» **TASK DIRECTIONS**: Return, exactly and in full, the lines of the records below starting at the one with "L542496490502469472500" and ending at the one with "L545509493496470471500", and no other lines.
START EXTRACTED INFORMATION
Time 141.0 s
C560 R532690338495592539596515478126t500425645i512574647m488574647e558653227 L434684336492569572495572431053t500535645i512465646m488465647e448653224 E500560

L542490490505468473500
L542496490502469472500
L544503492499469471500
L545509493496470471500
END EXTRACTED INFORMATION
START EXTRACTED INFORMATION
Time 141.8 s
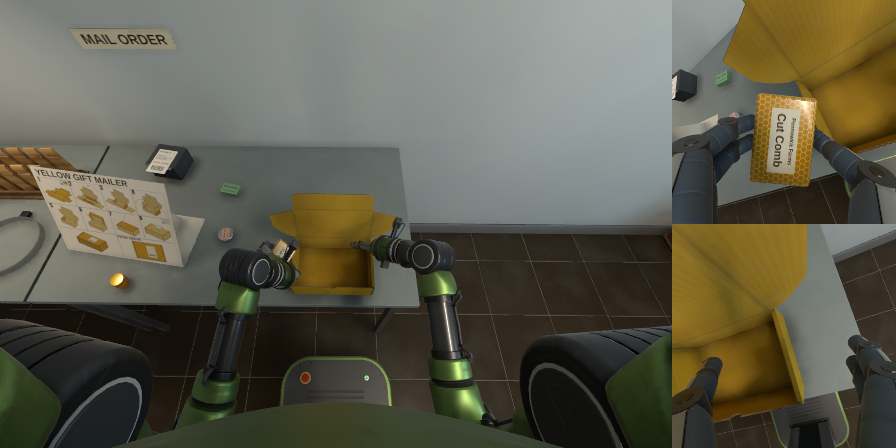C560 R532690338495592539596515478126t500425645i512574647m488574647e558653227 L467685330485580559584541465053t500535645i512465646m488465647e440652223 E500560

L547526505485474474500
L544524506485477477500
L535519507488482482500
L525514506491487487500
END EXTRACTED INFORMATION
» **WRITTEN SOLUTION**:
L542496490502469472500
L544503492499469471500
L545509493496470471500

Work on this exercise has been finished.